So this video was quite rushed because I wanted to get it out in time for the #teamtrees launch. Here are a couple of things I got wrong:

Not ALL coal was made during the carboniferous period. There exists some younger coal here and there that formed under rare conditions that enabled it in spite of the presence of capable fungi. I did film myself saying that but it was lost it my rushed edit.

Photosynthesis is more complicated than I described. It involves water for a start.

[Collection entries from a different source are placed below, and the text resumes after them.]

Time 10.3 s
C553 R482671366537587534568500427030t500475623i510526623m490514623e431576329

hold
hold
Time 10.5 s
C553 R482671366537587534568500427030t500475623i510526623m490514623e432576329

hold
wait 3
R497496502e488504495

And it seems that the oxygen released during photosynthesis comes from the H₂O not the CO₂. Though I haven't be able to verify that.

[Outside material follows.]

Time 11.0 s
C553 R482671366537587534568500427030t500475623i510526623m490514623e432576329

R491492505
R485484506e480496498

And here's a non-correction! The thing I was holding up at the start was not charcoal. It was a coal dust briquette. You could argue that the briquette was made recently but the coal it's made of is old!

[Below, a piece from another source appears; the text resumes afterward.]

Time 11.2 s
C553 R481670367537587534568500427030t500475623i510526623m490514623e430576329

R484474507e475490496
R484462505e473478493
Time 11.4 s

So yeah, the thrust of the video still stands but it's been a learning opportunity for me!

A final thought on planting trees for carbon capture. A lot of comments saying "what's the point? When the trees die the decomposers will release the CO₂ back into the atmosphere. But really this is more about planting *forests*. In a forest, when a tree dies, another tree grows in its place recapturing the carbon. But also, it's my understanding that it takes a very long time to release the CO₂. Like hundreds of years. So in terms of tackling climate change which is a problem of human time scales, it's a useful endeavour.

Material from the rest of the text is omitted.